Elasticsearch Performance – Impact of parallel clients

In this article I discuss about the impact of parallel clients on the Elasticsearch (ES) indexing and update performance.

We tested against an index with single shard, 5 documents were indexed in each batch. We kept on increasing the number of parallel clients to see the impact on performance. We tested with 100K documents. The size of each document was around 400KB.

Our parallel clients were java based, they emulated the service instances that do actual indexing and update to ES in production.

We tested against Elasticsearch version 5.1.1.

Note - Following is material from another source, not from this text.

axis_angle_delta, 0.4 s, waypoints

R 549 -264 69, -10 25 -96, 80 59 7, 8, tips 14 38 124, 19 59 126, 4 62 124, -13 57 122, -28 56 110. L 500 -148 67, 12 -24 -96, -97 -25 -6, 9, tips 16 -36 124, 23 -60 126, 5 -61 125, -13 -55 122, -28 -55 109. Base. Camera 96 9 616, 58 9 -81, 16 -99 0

We did our test with single ES node without any replica. We tested the same index with 5, 10, 15 and 20 parallel clients. The best performance we got was with parallel clients between 15 and 20.

Our node was a blank node with no other indexes on it, our node had 6 unrelated shards.

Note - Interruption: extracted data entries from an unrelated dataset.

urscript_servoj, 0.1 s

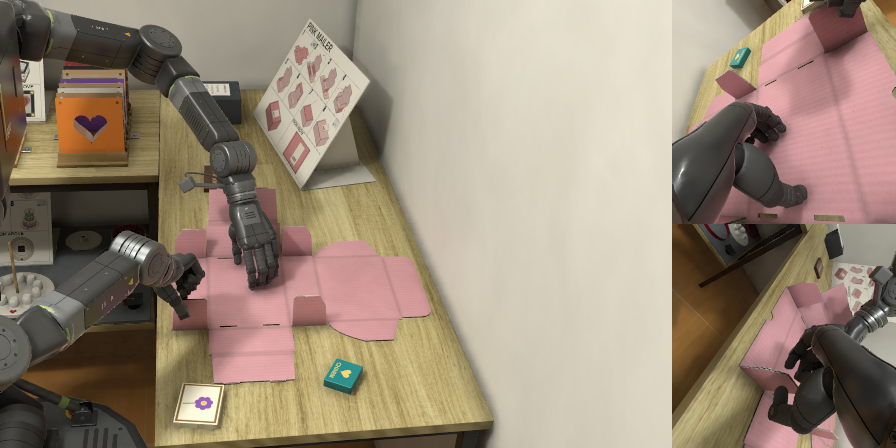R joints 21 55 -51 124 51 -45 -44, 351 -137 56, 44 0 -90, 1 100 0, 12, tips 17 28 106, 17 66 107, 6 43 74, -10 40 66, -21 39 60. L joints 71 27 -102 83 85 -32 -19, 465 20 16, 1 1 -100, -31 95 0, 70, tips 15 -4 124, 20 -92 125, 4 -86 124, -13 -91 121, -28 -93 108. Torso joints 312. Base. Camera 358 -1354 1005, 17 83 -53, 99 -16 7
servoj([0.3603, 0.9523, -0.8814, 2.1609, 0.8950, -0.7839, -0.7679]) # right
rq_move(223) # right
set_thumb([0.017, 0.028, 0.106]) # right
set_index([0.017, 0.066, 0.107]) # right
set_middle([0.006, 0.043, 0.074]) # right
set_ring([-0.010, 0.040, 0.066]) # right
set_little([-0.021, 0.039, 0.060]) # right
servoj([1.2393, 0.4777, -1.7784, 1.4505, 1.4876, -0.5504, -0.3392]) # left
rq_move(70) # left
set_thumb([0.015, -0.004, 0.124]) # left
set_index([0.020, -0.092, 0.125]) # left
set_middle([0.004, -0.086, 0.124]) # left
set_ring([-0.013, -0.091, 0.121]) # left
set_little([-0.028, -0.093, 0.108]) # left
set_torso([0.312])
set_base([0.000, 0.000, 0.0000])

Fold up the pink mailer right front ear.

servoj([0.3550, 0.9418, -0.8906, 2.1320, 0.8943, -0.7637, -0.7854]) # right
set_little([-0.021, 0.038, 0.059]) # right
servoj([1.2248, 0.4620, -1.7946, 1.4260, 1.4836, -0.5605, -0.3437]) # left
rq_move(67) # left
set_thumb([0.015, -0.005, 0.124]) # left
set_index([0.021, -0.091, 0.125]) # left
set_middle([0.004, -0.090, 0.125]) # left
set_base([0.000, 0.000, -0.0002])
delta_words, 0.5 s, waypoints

With 5 parallel clients it was taking around 58-60 minutes to index or update 100K documents. We achieved disk throughput of around 80-85MB.

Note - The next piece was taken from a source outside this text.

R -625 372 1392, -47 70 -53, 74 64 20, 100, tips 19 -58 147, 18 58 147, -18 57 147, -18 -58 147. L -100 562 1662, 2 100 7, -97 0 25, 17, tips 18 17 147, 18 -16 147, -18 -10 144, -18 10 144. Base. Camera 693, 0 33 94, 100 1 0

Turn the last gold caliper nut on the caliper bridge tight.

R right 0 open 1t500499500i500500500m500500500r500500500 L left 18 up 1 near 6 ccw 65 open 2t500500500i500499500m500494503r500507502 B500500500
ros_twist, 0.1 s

With 10 parallel clients it took around 33-36 mins to index or update 100K documents. We achieved disk throughput of around 131-143MB.

With 15 parallel clients it took around 25-28 mins to index or update 100K documents. We achieved disk throughput of around 154-164MB.

With 20 parallel clients it took around 23-28 mins to index or update 100K documents. We achieved disk throughput of around 168-170MB.

During my research I found no material related to impact of parallel clients on the performance of Elasticsearch.